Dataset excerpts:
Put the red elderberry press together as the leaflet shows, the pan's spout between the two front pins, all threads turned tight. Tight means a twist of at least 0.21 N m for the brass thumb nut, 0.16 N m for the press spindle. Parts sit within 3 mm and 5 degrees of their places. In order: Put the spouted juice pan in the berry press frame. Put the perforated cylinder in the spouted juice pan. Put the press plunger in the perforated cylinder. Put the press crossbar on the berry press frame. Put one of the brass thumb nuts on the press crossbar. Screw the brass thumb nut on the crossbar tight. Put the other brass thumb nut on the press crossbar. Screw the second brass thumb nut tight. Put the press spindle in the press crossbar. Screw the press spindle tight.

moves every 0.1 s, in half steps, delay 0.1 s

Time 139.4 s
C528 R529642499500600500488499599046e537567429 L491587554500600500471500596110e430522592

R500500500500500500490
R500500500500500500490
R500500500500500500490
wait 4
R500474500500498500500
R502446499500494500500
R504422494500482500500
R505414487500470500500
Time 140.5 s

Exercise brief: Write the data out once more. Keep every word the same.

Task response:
Put the red elderberry press together as the leaflet shows, the pan's spout between the two front pins, all threads turned tight. Tight means a twist of at least 0.21 N m for the brass thumb nut, 0.16 N m for the press spindle. Parts sit within 3 mm and 5 degrees of their places. In order: Put the spouted juice pan in the berry press frame. Put the perforated cylinder in the spouted juice pan. Put the press plunger in the perforated cylinder. Put the press crossbar on the berry press frame. Put one of the brass thumb nuts on the press crossbar. Screw the brass thumb nut on the crossbar tight. Put the other brass thumb nut on the press crossbar. Screw the second brass thumb nut tight. Put the press spindle in the press crossbar. Screw the press spindle tight.

moves every 0.1 s, in half steps, delay 0.1 s

Time 139.4 s
C528 R529642499500600500488499599046e537567429 L491587554500600500471500596110e430522592

R500500500500500500490
R500500500500500500490
R500500500500500500490
wait 4
R500474500500498500500
R502446499500494500500
R504422494500482500500
R505414487500470500500
Time 140.5 s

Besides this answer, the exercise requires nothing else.